The only other new release to rank in the weekend’s top ten movies was the comedy Masterminds, which earned a disappointing $6.6 million to go along with generally negative reviews. Even an ensemble cast including Zach Galifianakis, Owen Wilson, Kristen Wiig, Kate McKinnon, Leslie Jones, and Jason Sudeikis wasn’t enough to save the film, which follows an inept group of wannabe criminals attempting to pull off a massive armored-car heist.

This weekend also marked the first week that Suicide Squad didn’t have a top-ten finish. Warner Bros. Pictures’ supervillain team-up movie managed an eight-week run among the weekly top ten, and has amassed more than $320 million in U.S. theaters over that period — a tally that puts it just $10 million shy of Batman V. Superman: Dawn of Justice.

Also noteworthy was the $8.4 million earned by the biopic Sully over the weekend, which makes it the 14th film starring Tom Hanks in a live-action role to gross over $100 million in U.S. theaters.
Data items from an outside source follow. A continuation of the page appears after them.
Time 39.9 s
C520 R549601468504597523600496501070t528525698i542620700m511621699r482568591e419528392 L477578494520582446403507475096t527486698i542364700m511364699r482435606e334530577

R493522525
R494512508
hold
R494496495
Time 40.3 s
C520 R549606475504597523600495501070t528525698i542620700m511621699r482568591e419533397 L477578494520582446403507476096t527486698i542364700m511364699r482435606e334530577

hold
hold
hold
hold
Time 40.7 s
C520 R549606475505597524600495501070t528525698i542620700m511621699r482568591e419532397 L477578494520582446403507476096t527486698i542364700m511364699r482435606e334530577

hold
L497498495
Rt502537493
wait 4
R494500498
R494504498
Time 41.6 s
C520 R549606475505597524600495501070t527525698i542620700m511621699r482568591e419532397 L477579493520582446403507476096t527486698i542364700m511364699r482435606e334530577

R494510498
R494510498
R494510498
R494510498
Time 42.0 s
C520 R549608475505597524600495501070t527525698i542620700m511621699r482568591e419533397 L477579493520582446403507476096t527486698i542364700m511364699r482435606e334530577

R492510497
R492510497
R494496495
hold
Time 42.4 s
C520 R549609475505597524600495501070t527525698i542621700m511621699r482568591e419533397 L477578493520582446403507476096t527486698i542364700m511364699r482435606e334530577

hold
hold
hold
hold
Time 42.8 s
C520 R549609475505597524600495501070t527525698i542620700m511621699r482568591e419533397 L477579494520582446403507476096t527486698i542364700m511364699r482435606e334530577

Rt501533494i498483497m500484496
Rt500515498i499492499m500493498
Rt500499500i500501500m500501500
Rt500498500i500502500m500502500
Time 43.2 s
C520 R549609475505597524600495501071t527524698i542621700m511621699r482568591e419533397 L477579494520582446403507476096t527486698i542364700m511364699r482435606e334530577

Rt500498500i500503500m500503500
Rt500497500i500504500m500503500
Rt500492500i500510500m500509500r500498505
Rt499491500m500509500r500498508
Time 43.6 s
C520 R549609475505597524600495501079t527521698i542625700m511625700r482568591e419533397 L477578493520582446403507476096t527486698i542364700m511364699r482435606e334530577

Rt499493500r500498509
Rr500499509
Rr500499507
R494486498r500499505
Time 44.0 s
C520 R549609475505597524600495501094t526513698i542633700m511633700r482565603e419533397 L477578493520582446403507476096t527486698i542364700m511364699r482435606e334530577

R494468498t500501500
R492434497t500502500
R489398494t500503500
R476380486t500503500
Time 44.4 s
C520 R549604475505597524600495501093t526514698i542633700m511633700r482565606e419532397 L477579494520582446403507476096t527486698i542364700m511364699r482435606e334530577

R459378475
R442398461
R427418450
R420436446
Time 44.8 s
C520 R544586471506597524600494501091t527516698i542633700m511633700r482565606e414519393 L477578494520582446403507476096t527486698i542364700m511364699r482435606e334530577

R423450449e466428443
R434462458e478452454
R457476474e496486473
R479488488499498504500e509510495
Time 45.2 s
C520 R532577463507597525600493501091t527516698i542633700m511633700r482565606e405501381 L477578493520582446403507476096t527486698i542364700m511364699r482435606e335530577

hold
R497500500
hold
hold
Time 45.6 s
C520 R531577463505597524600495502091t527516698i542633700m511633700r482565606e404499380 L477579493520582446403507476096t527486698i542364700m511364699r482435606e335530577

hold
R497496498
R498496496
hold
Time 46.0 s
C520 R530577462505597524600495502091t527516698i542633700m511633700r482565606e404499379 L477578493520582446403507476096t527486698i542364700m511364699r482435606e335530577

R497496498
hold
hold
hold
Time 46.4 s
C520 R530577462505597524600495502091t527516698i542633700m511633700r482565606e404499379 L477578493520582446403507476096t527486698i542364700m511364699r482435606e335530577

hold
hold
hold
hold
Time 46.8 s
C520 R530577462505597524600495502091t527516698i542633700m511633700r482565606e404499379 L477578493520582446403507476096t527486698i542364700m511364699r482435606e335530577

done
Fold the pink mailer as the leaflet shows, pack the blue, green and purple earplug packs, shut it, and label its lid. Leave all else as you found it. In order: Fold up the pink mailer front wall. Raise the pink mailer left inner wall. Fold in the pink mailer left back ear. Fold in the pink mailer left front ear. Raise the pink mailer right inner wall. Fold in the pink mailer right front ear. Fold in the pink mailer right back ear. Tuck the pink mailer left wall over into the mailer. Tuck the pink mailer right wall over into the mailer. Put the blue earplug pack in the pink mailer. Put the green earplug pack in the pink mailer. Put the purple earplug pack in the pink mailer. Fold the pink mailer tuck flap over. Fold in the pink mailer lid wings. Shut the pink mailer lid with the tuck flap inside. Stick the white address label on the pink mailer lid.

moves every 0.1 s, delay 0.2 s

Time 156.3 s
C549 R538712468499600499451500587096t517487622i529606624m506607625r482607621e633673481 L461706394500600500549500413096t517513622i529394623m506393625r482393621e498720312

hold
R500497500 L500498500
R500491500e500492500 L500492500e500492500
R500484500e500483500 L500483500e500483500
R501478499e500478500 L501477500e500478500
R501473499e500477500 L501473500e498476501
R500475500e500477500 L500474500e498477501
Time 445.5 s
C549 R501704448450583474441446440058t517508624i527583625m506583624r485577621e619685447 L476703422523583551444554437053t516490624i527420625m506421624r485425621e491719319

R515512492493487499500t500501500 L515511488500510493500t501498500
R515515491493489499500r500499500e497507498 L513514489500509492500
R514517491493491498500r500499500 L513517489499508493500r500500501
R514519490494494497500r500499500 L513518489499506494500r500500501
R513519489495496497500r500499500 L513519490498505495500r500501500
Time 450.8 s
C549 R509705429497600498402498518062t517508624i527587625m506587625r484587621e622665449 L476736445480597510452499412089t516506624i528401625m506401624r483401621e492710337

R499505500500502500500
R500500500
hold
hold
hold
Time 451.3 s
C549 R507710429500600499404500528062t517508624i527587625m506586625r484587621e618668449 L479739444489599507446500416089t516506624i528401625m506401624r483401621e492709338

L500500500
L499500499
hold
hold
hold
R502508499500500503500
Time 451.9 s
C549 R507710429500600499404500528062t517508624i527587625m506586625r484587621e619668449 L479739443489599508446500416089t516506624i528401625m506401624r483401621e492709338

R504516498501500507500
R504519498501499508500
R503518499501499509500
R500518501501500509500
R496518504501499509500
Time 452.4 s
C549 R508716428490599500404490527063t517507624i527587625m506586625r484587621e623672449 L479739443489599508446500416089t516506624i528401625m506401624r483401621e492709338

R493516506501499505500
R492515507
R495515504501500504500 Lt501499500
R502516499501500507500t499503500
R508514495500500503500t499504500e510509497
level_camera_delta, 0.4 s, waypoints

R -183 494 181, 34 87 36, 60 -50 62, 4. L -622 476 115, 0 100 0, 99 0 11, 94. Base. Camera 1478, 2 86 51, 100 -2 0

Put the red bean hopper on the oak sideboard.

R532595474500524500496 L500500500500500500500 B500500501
It’s also the fifth film directed by Clint Eastwood to top that mark domestically.

There’s a good chance we’ll see this week’s top films carry their success over another week, as the next batch of new releases aren’t expected to be blockbusters (but will likely still do well critically and commercially). The thriller The Girl on the Train is the highest-profile movie debuting October 7, with slave-rebellion drama The Birth of a Nation — which was written, produced, and directed by its star, Nate Parker — also expected to have a good run after a celebrated festival run earlier this year.